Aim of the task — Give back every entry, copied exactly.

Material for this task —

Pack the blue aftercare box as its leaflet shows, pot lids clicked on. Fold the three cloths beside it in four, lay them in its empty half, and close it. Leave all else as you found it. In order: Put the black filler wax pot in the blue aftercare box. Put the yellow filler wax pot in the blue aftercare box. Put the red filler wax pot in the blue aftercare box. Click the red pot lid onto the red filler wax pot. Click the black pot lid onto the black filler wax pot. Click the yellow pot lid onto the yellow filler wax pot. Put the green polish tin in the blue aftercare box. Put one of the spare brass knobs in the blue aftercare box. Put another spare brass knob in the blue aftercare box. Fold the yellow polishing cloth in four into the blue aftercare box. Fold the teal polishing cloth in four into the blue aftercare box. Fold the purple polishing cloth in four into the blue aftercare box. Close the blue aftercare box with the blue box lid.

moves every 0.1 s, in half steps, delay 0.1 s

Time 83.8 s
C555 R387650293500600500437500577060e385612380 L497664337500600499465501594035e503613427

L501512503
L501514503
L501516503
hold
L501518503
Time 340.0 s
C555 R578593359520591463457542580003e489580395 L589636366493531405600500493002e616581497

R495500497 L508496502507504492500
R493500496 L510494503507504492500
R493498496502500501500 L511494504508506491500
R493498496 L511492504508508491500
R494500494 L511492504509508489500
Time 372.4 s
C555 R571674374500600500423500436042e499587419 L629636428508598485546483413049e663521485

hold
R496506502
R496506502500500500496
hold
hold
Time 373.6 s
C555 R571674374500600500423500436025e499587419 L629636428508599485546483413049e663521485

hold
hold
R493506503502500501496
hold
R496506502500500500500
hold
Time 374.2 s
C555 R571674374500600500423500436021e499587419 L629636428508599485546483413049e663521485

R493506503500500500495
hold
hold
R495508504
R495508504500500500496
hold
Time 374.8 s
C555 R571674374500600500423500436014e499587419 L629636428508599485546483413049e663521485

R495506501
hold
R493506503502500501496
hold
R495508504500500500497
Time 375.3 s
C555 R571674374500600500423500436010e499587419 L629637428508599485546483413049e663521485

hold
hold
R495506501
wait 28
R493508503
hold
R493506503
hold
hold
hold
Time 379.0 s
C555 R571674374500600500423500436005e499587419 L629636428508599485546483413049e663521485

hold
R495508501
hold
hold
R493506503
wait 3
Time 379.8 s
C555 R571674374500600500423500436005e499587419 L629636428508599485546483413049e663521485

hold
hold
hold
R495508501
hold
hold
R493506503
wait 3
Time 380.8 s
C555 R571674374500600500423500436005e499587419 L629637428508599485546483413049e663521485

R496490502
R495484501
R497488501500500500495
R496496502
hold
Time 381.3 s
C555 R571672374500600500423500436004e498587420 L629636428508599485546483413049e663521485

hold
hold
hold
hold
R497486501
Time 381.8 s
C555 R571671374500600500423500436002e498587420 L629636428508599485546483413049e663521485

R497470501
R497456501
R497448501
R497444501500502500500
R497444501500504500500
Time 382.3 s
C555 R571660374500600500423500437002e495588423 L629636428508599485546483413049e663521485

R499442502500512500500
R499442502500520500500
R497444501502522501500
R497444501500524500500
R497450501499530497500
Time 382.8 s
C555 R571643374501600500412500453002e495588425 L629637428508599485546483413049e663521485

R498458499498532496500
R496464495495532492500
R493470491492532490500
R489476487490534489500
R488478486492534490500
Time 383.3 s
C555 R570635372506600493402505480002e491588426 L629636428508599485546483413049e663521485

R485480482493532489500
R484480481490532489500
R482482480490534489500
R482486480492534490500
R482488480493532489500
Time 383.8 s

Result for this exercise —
Pack the blue aftercare box as its leaflet shows, pot lids clicked on. Fold the three cloths beside it in four, lay them in its empty half, and close it. Leave all else as you found it. In order: Put the black filler wax pot in the blue aftercare box. Put the yellow filler wax pot in the blue aftercare box. Put the red filler wax pot in the blue aftercare box. Click the red pot lid onto the red filler wax pot. Click the black pot lid onto the black filler wax pot. Click the yellow pot lid onto the yellow filler wax pot. Put the green polish tin in the blue aftercare box. Put one of the spare brass knobs in the blue aftercare box. Put another spare brass knob in the blue aftercare box. Fold the yellow polishing cloth in four into the blue aftercare box. Fold the teal polishing cloth in four into the blue aftercare box. Fold the purple polishing cloth in four into the blue aftercare box. Close the blue aftercare box with the blue box lid.

moves every 0.1 s, in half steps, delay 0.1 s

Time 83.8 s
C555 R387650293500600500437500577060e385612380 L497664337500600499465501594035e503613427

L501512503
L501514503
L501516503
hold
L501518503
Time 340.0 s
C555 R578593359520591463457542580003e489580395 L589636366493531405600500493002e616581497

R495500497 L508496502507504492500
R493500496 L510494503507504492500
R493498496502500501500 L511494504508506491500
R493498496 L511492504508508491500
R494500494 L511492504509508489500
Time 372.4 s
C555 R571674374500600500423500436042e499587419 L629636428508598485546483413049e663521485

hold
R496506502
R496506502500500500496
hold
hold
Time 373.6 s
C555 R571674374500600500423500436025e499587419 L629636428508599485546483413049e663521485

hold
hold
R493506503502500501496
hold
R496506502500500500500
hold
Time 374.2 s
C555 R571674374500600500423500436021e499587419 L629636428508599485546483413049e663521485

R493506503500500500495
hold
hold
R495508504
R495508504500500500496
hold
Time 374.8 s
C555 R571674374500600500423500436014e499587419 L629636428508599485546483413049e663521485

R495506501
hold
R493506503502500501496
hold
R495508504500500500497
Time 375.3 s
C555 R571674374500600500423500436010e499587419 L629637428508599485546483413049e663521485

hold
hold
R495506501
wait 28
R493508503
hold
R493506503
hold
hold
hold
Time 379.0 s
C555 R571674374500600500423500436005e499587419 L629636428508599485546483413049e663521485

hold
R495508501
hold
hold
R493506503
wait 3
Time 379.8 s
C555 R571674374500600500423500436005e499587419 L629636428508599485546483413049e663521485

hold
hold
hold
R495508501
hold
hold
R493506503
wait 3
Time 380.8 s
C555 R571674374500600500423500436005e499587419 L629637428508599485546483413049e663521485

R496490502
R495484501
R497488501500500500495
R496496502
hold
Time 381.3 s
C555 R571672374500600500423500436004e498587420 L629636428508599485546483413049e663521485

hold
hold
hold
hold
R497486501
Time 381.8 s
C555 R571671374500600500423500436002e498587420 L629636428508599485546483413049e663521485

R497470501
R497456501
R497448501
R497444501500502500500
R497444501500504500500
Time 382.3 s
C555 R571660374500600500423500437002e495588423 L629636428508599485546483413049e663521485

R499442502500512500500
R499442502500520500500
R497444501502522501500
R497444501500524500500
R497450501499530497500
Time 382.8 s
C555 R571643374501600500412500453002e495588425 L629637428508599485546483413049e663521485

R498458499498532496500
R496464495495532492500
R493470491492532490500
R489476487490534489500
R488478486492534490500
Time 383.3 s
C555 R570635372506600493402505480002e491588426 L629636428508599485546483413049e663521485

R485480482493532489500
R484480481490532489500
R482482480490534489500
R482486480492534490500
R482488480493532489500
Time 383.8 s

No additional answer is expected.